Vaccines 2 Flashcards
What are the five key functions vaccines aim to achieve?
-Induce immunologic memory
-Prevent infection (rarely, e.g., HPV VLP)
-Prevent disease (e.g., polio)
-Reduce transmission (via secretory IgA)
-Enable herd immunity (~80-95% coverage)
Why do most vaccines prevent disease but not infection?
They block systemic spread (e.g., polio to CNS) but not local replication (e.g., gut shedding).

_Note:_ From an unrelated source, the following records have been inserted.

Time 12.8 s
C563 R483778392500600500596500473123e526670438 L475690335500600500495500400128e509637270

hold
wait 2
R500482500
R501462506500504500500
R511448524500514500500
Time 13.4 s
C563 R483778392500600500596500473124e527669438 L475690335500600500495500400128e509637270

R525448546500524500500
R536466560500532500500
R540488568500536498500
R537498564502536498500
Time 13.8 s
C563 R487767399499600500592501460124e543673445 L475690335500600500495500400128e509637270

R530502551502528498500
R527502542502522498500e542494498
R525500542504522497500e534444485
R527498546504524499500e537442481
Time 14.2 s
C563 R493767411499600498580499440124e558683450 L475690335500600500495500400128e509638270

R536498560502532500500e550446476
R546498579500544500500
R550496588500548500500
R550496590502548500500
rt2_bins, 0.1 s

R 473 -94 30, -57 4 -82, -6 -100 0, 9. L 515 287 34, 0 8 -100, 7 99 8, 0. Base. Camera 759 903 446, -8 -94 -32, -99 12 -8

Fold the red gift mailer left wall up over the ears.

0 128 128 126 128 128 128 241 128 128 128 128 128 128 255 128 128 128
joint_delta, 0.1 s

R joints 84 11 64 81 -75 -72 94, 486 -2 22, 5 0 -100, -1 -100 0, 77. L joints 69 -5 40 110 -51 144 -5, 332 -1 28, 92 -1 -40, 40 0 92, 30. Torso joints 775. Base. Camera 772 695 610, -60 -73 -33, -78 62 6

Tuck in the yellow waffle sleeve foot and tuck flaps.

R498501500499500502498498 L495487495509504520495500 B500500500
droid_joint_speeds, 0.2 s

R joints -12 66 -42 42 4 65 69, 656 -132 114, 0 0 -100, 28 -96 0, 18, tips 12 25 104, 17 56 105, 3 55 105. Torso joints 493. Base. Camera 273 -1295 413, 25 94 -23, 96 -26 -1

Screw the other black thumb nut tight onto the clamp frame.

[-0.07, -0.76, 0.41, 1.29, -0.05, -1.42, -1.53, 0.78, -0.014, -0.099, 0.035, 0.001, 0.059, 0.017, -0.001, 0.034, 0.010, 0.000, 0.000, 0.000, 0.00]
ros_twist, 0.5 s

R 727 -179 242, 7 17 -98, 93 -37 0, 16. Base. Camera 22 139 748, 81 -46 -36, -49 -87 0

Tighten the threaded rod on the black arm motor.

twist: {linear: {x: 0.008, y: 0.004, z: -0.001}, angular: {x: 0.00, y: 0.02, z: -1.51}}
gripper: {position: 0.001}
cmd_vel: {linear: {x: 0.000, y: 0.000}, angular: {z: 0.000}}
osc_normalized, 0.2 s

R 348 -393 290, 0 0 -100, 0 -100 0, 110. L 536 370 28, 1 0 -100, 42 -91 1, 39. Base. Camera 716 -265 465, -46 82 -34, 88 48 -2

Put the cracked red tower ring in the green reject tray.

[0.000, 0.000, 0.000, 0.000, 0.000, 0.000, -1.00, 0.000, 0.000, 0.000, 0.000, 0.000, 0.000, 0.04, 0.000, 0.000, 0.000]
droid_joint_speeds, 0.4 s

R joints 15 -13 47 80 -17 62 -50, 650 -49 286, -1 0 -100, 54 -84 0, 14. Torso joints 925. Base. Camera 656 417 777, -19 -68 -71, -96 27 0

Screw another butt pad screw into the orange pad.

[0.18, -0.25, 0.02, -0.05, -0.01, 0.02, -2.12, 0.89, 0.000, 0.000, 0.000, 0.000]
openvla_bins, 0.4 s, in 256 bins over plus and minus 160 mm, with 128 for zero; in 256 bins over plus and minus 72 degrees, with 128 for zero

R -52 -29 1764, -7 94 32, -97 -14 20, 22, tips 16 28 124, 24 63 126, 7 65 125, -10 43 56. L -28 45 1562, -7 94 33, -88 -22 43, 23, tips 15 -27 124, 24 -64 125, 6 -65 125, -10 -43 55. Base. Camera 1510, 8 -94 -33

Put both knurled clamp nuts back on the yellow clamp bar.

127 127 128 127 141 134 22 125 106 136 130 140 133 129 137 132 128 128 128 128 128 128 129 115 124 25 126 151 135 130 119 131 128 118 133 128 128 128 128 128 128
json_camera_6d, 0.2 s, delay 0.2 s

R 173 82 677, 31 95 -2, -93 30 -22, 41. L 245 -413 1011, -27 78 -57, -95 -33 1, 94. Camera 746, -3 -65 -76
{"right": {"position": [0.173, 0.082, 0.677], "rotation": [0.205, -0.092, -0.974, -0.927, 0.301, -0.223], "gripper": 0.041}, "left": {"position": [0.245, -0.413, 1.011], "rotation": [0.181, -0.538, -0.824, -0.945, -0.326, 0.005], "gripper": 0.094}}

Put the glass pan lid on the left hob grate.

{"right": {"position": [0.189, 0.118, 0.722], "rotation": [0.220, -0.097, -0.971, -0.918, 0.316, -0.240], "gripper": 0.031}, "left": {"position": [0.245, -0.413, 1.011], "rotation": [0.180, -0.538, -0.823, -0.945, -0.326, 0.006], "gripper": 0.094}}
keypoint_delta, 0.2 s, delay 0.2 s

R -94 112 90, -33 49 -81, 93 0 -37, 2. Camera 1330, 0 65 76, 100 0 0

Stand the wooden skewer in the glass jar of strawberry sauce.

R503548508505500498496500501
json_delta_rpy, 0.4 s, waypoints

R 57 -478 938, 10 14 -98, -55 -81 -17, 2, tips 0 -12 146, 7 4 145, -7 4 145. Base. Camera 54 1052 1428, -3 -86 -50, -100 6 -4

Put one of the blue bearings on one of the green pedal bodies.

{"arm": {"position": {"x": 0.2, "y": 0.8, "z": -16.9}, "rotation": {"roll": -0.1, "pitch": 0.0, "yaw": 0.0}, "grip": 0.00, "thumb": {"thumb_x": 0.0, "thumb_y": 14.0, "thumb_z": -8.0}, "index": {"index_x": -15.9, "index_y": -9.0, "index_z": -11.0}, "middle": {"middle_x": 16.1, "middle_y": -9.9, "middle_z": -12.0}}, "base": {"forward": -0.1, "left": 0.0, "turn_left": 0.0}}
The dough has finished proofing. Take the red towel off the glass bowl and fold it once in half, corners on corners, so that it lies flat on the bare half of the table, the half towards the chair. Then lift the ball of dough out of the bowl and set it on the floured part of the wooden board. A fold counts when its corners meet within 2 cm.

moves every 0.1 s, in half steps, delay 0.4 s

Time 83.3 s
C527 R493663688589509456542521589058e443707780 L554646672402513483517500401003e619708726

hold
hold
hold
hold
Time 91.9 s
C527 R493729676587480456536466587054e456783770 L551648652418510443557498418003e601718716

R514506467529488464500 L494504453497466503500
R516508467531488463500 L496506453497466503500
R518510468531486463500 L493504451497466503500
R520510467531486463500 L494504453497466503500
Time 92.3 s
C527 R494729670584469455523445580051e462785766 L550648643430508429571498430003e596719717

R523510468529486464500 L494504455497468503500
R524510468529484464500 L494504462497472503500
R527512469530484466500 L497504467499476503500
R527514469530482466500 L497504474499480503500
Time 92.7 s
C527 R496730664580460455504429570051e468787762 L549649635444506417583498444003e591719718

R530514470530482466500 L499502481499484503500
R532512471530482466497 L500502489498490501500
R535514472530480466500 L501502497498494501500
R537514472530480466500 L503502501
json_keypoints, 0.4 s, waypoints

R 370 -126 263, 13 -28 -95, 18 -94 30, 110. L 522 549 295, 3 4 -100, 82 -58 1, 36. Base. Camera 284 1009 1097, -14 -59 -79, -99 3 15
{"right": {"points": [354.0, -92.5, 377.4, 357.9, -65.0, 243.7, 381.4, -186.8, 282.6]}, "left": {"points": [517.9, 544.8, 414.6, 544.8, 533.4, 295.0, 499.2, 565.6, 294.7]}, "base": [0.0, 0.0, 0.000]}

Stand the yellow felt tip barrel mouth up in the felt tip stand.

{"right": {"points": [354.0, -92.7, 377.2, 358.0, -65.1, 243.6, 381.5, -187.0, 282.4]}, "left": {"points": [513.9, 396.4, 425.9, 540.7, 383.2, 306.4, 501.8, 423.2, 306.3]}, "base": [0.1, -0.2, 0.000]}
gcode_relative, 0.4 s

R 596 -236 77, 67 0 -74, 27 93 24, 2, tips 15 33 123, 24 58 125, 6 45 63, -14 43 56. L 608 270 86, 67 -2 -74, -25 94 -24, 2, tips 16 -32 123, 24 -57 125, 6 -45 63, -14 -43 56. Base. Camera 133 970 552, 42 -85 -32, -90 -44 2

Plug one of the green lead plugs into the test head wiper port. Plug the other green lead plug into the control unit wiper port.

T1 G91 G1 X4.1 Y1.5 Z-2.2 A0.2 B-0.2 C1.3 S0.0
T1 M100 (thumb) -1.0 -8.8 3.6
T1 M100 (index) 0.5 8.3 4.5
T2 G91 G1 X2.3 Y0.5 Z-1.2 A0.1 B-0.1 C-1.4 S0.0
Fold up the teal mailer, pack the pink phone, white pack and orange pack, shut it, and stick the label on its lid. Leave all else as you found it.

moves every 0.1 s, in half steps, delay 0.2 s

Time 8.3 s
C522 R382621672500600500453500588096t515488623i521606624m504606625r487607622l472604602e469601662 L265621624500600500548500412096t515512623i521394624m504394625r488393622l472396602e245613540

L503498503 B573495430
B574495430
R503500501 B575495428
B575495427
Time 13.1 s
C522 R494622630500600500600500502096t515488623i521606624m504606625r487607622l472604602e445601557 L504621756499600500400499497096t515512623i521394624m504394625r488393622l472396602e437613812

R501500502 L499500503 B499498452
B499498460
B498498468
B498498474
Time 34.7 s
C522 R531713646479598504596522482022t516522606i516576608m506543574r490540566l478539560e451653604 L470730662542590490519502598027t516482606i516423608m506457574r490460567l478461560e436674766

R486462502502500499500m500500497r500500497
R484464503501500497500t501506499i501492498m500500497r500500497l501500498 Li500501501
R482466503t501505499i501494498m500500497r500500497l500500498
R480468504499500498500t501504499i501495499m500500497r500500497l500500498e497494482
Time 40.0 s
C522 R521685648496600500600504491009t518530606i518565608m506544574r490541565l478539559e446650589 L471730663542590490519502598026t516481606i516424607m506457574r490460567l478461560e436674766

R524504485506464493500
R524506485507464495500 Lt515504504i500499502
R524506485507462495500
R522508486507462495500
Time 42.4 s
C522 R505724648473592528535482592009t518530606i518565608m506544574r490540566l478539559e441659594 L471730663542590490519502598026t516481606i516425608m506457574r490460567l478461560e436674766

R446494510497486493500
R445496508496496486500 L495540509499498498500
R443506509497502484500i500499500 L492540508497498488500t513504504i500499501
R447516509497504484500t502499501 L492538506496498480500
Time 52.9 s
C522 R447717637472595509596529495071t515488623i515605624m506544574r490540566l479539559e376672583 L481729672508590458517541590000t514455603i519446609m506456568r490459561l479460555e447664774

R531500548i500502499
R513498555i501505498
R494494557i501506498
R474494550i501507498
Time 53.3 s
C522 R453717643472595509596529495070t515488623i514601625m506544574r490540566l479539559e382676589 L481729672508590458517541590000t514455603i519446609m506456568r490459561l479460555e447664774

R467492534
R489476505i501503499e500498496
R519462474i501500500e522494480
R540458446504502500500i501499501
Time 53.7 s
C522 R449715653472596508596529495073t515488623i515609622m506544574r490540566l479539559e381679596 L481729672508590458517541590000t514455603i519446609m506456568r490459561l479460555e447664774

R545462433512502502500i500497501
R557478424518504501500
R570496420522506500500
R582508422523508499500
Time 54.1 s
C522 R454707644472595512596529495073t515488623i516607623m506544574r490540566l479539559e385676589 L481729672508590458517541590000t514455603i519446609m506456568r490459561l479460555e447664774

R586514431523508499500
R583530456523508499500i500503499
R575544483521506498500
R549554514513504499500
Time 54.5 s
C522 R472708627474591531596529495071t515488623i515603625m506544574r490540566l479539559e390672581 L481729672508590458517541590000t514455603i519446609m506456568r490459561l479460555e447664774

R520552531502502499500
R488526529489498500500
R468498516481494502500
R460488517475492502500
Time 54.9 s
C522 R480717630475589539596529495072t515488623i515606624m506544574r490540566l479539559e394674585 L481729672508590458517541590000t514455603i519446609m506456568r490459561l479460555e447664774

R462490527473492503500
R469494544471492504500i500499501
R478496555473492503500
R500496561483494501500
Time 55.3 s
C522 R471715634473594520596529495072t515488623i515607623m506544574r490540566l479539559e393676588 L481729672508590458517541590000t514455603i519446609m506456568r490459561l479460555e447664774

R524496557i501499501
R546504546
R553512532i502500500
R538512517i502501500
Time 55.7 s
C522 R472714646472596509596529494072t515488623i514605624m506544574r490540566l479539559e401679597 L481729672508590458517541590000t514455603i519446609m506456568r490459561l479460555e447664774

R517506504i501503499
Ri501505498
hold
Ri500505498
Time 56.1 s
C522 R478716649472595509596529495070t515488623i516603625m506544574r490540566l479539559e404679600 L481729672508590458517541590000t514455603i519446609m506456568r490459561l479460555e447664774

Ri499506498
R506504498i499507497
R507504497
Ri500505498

How do vaccines reduce transmission?
Secretory IgA (mucosal) and IgG neutralize virus in secretions (e.g., nasal, intestinal).
What immune responses are critical for? (give examples):
-Polio: IgA (gut) + IgG (systemic) to block CNS invasion.
-HIV: CTLs + broadly neutralizing antibodies (unachieved).
Compare vaccine types:
- Live/attenuated (Sabin polio/MMR): Strong immunity but reversion risk.
-Subunit (HPV L protein VDL): Safe but needs adjuvants.
-DNA/RNA (COVID-19): Rapid design and no cold chain
What are VLP vaccines? Give an example.
Virus-like particles (non-infectious capsids); e.g., HPV L1 protein produced in yeast.
How do DNA vaccines work?
Plasmid DNA encodes antigens → host cells express them, inducing CTLs + antibodies.
Name two viral vectors and their advantages:
-Poxviruses (e.g., MVA): Large genome for multiple genes.
-Adenoviruses (e.g., ChAdOx): Strong T-cell responses.
What are advantages of adenovirus vectors (e.g., AstraZeneca)?
Cold-chain stability, strong T-cell responses, no adjuvant needed.
Why do replication-incompetent vectors avoid pre-existing immunity issues?
Use rare serotypes (e.g., ChAdOx) or animal-derived adenoviruses (e.g., gorilla Ad).
Why is there no HIV vaccine?
Rapid mutation, immune evasion, integrated provirus, lack of correlates of protection.
What limits DNA vaccine efficacy in humans?
Low immunogenicity; solutions: electroporation, cytokine-encoding plasmids (e.g., IL-12).
How do adjuvants (e.g., alum, ISCOMs) enhance vaccines?
Alum prolongs antigen release; ISCOMs promote CTL responses via cytosolic delivery.